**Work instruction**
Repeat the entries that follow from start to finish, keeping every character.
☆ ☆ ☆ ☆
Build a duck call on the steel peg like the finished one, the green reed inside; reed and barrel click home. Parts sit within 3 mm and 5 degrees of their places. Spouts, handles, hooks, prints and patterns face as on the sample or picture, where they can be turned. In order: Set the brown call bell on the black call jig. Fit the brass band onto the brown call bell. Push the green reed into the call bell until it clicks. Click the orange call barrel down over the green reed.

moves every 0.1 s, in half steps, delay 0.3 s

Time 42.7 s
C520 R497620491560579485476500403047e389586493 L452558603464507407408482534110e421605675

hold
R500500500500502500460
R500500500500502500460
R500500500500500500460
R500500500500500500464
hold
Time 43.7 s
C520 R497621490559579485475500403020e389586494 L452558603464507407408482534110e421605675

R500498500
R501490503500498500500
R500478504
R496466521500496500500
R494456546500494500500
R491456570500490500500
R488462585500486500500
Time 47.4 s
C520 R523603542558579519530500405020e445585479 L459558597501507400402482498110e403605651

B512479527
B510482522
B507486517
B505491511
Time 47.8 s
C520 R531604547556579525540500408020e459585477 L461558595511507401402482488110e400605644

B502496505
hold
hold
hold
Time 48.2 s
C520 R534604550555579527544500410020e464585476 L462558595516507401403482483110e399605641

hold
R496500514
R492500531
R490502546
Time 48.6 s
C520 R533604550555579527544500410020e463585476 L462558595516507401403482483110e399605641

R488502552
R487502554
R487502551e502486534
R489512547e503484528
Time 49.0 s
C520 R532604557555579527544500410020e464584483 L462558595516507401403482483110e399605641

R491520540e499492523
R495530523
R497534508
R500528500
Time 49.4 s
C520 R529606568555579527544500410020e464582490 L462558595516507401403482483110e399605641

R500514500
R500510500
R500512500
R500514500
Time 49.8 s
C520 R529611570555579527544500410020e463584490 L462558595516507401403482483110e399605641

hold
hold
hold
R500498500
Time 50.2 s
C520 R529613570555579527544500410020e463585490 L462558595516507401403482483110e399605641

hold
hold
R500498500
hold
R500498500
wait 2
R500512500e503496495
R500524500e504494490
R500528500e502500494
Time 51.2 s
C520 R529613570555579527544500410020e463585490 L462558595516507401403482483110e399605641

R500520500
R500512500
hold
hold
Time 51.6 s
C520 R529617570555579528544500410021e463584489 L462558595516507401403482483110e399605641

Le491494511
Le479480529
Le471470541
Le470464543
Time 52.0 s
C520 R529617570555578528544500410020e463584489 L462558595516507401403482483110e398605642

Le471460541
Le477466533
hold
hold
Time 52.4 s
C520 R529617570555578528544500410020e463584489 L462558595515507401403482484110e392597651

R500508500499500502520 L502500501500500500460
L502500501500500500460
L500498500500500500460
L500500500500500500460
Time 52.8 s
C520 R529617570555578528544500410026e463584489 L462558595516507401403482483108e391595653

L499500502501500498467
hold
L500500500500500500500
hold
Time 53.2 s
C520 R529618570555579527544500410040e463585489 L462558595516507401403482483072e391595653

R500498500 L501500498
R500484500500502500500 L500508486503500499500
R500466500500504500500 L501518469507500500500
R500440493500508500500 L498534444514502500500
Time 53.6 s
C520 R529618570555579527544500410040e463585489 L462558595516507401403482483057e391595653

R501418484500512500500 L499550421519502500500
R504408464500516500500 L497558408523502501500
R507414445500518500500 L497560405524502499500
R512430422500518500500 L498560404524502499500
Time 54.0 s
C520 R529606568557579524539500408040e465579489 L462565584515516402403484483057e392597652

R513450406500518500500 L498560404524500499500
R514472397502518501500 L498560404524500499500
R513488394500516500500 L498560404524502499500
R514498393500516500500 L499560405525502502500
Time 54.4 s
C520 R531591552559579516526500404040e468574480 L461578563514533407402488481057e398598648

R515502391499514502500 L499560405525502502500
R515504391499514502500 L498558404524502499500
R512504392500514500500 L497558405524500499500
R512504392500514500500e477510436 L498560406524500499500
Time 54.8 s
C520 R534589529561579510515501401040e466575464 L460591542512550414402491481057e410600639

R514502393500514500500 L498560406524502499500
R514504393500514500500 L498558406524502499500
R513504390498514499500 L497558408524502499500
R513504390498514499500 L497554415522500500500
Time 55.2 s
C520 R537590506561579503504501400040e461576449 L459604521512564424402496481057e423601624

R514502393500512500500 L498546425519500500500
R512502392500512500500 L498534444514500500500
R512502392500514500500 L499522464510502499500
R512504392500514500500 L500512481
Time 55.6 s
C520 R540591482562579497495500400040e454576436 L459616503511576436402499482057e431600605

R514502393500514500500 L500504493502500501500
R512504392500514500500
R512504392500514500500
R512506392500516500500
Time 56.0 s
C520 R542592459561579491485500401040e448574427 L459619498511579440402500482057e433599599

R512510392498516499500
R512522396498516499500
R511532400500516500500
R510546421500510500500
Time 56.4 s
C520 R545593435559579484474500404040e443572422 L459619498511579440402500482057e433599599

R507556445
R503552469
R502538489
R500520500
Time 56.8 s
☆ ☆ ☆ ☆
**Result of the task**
Build a duck call on the steel peg like the finished one, the green reed inside; reed and barrel click home. Parts sit within 3 mm and 5 degrees of their places. Spouts, handles, hooks, prints and patterns face as on the sample or picture, where they can be turned. In order: Set the brown call bell on the black call jig. Fit the brass band onto the brown call bell. Push the green reed into the call bell until it clicks. Click the orange call barrel down over the green reed.

moves every 0.1 s, in half steps, delay 0.3 s

Time 42.7 s
C520 R497620491560579485476500403047e389586493 L452558603464507407408482534110e421605675

hold
R500500500500502500460
R500500500500502500460
R500500500500500500460
R500500500500500500464
hold
Time 43.7 s
C520 R497621490559579485475500403020e389586494 L452558603464507407408482534110e421605675

R500498500
R501490503500498500500
R500478504
R496466521500496500500
R494456546500494500500
R491456570500490500500
R488462585500486500500
Time 47.4 s
C520 R523603542558579519530500405020e445585479 L459558597501507400402482498110e403605651

B512479527
B510482522
B507486517
B505491511
Time 47.8 s
C520 R531604547556579525540500408020e459585477 L461558595511507401402482488110e400605644

B502496505
hold
hold
hold
Time 48.2 s
C520 R534604550555579527544500410020e464585476 L462558595516507401403482483110e399605641

hold
R496500514
R492500531
R490502546
Time 48.6 s
C520 R533604550555579527544500410020e463585476 L462558595516507401403482483110e399605641

R488502552
R487502554
R487502551e502486534
R489512547e503484528
Time 49.0 s
C520 R532604557555579527544500410020e464584483 L462558595516507401403482483110e399605641

R491520540e499492523
R495530523
R497534508
R500528500
Time 49.4 s
C520 R529606568555579527544500410020e464582490 L462558595516507401403482483110e399605641

R500514500
R500510500
R500512500
R500514500
Time 49.8 s
C520 R529611570555579527544500410020e463584490 L462558595516507401403482483110e399605641

hold
hold
hold
R500498500
Time 50.2 s
C520 R529613570555579527544500410020e463585490 L462558595516507401403482483110e399605641

hold
hold
R500498500
hold
R500498500
wait 2
R500512500e503496495
R500524500e504494490
R500528500e502500494
Time 51.2 s
C520 R529613570555579527544500410020e463585490 L462558595516507401403482483110e399605641

R500520500
R500512500
hold
hold
Time 51.6 s
C520 R529617570555579528544500410021e463584489 L462558595516507401403482483110e399605641

Le491494511
Le479480529
Le471470541
Le470464543
Time 52.0 s
C520 R529617570555578528544500410020e463584489 L462558595516507401403482483110e398605642

Le471460541
Le477466533
hold
hold
Time 52.4 s
C520 R529617570555578528544500410020e463584489 L462558595515507401403482484110e392597651

R500508500499500502520 L502500501500500500460
L502500501500500500460
L500498500500500500460
L500500500500500500460
Time 52.8 s
C520 R529617570555578528544500410026e463584489 L462558595516507401403482483108e391595653

L499500502501500498467
hold
L500500500500500500500
hold
Time 53.2 s
C520 R529618570555579527544500410040e463585489 L462558595516507401403482483072e391595653

R500498500 L501500498
R500484500500502500500 L500508486503500499500
R500466500500504500500 L501518469507500500500
R500440493500508500500 L498534444514502500500
Time 53.6 s
C520 R529618570555579527544500410040e463585489 L462558595516507401403482483057e391595653

R501418484500512500500 L499550421519502500500
R504408464500516500500 L497558408523502501500
R507414445500518500500 L497560405524502499500
R512430422500518500500 L498560404524502499500
Time 54.0 s
C520 R529606568557579524539500408040e465579489 L462565584515516402403484483057e392597652

R513450406500518500500 L498560404524500499500
R514472397502518501500 L498560404524500499500
R513488394500516500500 L498560404524502499500
R514498393500516500500 L499560405525502502500
Time 54.4 s
C520 R531591552559579516526500404040e468574480 L461578563514533407402488481057e398598648

R515502391499514502500 L499560405525502502500
R515504391499514502500 L498558404524502499500
R512504392500514500500 L497558405524500499500
R512504392500514500500e477510436 L498560406524500499500
Time 54.8 s
C520 R534589529561579510515501401040e466575464 L460591542512550414402491481057e410600639

R514502393500514500500 L498560406524502499500
R514504393500514500500 L498558406524502499500
R513504390498514499500 L497558408524502499500
R513504390498514499500 L497554415522500500500
Time 55.2 s
C520 R537590506561579503504501400040e461576449 L459604521512564424402496481057e423601624

R514502393500512500500 L498546425519500500500
R512502392500512500500 L498534444514500500500
R512502392500514500500 L499522464510502499500
R512504392500514500500 L500512481
Time 55.6 s
C520 R540591482562579497495500400040e454576436 L459616503511576436402499482057e431600605

R514502393500514500500 L500504493502500501500
R512504392500514500500
R512504392500514500500
R512506392500516500500
Time 56.0 s
C520 R542592459561579491485500401040e448574427 L459619498511579440402500482057e433599599

R512510392498516499500
R512522396498516499500
R511532400500516500500
R510546421500510500500
Time 56.4 s
C520 R545593435559579484474500404040e443572422 L459619498511579440402500482057e433599599

R507556445
R503552469
R502538489
R500520500
Time 56.8 s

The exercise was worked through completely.